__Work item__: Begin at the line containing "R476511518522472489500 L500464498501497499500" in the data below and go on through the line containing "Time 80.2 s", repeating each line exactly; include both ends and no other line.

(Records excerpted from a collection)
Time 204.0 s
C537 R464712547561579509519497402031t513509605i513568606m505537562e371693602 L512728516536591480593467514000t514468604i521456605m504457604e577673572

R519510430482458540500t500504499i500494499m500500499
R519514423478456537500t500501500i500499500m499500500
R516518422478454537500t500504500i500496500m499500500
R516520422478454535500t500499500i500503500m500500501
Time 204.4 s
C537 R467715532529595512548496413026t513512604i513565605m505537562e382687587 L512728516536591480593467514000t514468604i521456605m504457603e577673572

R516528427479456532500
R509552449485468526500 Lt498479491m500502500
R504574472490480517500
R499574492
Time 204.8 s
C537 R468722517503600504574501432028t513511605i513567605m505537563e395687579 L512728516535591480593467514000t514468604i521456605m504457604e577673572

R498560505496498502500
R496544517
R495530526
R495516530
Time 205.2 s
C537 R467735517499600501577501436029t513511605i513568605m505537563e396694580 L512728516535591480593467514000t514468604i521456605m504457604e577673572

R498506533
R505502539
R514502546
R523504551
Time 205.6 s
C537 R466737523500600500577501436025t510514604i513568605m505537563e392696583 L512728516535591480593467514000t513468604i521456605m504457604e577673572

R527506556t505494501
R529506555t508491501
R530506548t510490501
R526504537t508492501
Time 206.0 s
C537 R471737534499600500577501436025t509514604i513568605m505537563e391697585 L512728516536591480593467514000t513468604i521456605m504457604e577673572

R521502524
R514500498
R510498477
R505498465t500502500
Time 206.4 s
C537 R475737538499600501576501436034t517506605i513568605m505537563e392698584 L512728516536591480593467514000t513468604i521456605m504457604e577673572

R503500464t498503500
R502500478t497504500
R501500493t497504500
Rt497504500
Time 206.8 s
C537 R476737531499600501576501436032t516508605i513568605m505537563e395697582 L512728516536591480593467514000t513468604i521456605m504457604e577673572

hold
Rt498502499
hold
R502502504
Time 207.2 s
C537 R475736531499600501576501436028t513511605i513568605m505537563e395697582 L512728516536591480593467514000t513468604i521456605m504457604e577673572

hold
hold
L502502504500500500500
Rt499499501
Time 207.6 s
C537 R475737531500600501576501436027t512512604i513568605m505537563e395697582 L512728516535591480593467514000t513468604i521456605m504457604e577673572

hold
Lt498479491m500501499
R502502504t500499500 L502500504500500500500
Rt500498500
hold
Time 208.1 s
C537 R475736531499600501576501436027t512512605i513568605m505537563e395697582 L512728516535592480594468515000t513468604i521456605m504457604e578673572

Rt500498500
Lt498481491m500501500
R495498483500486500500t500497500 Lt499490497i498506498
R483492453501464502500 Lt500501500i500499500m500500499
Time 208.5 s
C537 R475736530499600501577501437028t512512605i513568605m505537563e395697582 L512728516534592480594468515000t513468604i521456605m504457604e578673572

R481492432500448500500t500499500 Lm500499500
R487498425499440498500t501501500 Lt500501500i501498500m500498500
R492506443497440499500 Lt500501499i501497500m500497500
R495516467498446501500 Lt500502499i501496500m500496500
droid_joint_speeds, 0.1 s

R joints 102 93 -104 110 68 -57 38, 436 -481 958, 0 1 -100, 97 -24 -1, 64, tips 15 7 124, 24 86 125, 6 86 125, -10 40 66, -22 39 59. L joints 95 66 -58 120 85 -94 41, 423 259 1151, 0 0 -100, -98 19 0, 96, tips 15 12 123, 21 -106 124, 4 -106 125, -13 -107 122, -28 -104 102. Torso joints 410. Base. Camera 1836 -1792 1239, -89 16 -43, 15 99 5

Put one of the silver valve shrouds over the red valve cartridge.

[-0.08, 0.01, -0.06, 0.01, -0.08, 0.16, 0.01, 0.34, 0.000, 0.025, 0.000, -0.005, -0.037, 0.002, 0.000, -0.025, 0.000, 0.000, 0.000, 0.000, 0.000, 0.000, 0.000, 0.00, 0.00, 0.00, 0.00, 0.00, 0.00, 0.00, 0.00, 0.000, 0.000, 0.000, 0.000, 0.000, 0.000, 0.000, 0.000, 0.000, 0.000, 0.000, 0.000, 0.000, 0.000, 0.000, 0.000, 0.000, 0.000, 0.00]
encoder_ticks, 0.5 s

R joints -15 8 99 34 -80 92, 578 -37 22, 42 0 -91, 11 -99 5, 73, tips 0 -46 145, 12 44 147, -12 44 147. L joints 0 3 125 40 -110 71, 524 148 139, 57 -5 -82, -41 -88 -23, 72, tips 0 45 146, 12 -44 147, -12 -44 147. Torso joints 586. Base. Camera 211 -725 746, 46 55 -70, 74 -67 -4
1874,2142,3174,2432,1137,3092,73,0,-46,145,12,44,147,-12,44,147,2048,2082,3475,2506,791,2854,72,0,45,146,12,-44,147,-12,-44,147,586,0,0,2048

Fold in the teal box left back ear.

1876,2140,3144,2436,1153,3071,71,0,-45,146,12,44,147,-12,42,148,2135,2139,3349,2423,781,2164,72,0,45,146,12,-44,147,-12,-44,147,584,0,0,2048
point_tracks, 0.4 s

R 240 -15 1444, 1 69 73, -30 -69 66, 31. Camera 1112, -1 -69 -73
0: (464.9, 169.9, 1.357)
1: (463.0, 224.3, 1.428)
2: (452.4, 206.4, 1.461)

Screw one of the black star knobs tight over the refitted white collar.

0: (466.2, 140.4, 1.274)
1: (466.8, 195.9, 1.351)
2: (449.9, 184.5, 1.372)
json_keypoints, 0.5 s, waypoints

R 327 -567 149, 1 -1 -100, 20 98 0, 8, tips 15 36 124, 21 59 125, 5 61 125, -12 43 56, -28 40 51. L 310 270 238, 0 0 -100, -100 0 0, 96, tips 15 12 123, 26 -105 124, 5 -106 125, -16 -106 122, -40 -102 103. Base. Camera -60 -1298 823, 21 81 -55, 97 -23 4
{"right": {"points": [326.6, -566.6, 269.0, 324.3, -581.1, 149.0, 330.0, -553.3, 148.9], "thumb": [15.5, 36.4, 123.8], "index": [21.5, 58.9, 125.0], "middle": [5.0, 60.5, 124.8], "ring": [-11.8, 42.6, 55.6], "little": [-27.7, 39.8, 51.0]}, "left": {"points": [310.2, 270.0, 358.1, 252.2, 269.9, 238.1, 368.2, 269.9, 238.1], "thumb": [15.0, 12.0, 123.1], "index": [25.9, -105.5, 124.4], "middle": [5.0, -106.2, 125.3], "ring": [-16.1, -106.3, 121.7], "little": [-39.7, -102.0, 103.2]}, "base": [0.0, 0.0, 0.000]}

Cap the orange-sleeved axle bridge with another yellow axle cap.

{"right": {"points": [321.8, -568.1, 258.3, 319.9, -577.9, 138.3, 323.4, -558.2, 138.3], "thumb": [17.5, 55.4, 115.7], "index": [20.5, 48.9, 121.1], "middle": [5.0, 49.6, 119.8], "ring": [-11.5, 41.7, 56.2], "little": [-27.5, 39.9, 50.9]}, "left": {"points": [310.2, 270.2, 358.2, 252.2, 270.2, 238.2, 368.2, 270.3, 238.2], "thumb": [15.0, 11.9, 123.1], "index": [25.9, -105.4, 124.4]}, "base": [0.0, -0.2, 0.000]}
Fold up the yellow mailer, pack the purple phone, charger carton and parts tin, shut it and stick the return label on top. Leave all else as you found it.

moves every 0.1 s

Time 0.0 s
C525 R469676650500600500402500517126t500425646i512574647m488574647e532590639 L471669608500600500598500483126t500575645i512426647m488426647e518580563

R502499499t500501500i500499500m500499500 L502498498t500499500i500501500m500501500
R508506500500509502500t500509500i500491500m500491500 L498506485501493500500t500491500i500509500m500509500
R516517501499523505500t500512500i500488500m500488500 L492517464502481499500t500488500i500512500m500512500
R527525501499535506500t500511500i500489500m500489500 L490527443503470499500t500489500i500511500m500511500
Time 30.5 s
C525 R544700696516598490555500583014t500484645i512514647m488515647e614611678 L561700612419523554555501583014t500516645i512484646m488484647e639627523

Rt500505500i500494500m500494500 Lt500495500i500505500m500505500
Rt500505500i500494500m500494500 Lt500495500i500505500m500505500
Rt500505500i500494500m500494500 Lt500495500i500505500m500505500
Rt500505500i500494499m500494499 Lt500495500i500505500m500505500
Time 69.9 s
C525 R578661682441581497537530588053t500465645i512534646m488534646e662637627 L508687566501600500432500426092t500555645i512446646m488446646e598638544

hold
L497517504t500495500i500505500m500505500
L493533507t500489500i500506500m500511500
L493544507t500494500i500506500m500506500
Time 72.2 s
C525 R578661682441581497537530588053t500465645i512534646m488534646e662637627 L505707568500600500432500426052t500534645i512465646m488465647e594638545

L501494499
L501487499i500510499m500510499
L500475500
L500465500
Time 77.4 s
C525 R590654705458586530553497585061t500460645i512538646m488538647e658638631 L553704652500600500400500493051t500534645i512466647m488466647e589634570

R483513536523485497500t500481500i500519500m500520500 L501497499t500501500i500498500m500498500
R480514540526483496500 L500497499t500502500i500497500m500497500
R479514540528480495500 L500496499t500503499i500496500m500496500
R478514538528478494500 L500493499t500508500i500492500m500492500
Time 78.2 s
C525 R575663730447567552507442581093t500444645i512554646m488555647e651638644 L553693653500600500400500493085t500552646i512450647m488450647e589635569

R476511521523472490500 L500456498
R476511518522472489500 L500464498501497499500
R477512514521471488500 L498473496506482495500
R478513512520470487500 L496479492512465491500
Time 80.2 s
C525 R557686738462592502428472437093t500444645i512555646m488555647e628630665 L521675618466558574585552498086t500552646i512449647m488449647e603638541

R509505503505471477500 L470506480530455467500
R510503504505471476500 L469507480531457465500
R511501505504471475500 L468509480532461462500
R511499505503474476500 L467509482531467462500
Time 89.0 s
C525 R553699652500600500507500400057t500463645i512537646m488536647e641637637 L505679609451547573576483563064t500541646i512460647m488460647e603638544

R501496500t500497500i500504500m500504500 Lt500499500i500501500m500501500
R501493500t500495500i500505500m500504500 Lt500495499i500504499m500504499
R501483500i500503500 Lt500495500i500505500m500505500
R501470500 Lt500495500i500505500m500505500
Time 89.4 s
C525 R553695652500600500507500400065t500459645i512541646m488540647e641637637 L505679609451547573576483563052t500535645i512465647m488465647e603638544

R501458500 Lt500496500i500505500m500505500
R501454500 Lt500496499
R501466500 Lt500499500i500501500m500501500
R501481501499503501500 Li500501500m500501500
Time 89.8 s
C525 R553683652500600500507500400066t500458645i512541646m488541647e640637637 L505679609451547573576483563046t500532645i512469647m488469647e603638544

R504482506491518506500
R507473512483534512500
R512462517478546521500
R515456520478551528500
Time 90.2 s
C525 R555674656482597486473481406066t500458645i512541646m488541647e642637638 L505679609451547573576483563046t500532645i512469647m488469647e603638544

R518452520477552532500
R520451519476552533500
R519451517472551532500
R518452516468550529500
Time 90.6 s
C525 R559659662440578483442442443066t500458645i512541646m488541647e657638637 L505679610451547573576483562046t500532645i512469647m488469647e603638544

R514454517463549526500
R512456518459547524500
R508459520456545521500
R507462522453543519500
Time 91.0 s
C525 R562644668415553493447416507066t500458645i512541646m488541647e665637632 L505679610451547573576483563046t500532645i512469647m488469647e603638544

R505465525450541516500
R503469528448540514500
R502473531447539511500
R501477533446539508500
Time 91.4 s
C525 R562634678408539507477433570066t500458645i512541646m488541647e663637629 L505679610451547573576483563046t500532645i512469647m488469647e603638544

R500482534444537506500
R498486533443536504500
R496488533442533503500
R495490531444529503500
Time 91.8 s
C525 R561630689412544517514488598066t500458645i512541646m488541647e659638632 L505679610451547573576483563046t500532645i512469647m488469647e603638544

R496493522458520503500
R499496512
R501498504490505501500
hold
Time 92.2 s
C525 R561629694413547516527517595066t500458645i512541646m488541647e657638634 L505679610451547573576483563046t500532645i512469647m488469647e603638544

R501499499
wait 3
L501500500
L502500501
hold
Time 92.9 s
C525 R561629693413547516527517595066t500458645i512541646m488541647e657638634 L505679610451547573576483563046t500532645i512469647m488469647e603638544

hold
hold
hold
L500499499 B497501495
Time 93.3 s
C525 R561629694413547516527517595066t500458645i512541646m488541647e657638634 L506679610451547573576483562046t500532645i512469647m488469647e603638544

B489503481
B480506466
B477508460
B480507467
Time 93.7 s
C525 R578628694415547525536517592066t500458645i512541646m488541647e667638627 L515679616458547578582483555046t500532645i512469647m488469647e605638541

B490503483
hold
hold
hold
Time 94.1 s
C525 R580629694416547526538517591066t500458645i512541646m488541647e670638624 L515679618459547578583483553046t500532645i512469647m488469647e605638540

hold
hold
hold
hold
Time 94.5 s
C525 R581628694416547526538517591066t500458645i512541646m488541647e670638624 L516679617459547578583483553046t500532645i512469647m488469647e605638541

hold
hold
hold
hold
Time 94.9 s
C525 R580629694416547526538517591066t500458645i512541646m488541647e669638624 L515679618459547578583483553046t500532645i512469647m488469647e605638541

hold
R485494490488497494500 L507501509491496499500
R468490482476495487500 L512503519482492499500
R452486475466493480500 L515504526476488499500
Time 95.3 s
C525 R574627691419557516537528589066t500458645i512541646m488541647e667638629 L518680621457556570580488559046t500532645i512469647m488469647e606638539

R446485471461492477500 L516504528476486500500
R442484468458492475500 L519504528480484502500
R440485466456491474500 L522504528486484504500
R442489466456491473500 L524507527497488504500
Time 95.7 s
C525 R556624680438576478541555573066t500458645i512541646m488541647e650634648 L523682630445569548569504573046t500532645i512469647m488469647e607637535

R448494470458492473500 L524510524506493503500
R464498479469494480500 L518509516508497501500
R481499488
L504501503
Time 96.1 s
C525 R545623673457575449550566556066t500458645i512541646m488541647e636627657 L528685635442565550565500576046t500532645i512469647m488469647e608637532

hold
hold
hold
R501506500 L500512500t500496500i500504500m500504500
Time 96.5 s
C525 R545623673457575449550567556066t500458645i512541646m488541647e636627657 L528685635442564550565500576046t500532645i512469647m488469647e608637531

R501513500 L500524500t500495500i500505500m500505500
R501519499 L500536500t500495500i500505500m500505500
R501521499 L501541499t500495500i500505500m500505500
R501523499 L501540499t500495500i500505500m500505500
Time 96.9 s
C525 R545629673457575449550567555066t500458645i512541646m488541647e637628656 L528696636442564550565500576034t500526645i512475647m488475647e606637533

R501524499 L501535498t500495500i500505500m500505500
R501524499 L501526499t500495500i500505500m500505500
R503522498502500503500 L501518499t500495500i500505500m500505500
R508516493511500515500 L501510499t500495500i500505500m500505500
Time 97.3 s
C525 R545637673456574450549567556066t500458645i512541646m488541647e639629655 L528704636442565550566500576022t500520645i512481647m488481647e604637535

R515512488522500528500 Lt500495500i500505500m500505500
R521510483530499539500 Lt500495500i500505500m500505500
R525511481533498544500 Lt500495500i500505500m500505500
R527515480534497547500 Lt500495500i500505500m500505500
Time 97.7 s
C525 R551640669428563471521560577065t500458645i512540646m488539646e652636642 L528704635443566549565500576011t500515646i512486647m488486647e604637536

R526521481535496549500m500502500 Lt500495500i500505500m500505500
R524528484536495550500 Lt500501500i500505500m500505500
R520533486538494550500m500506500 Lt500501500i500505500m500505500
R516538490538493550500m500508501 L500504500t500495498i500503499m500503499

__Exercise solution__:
R476511518522472489500 L500464498501497499500
R477512514521471488500 L498473496506482495500
R478513512520470487500 L496479492512465491500
Time 80.2 s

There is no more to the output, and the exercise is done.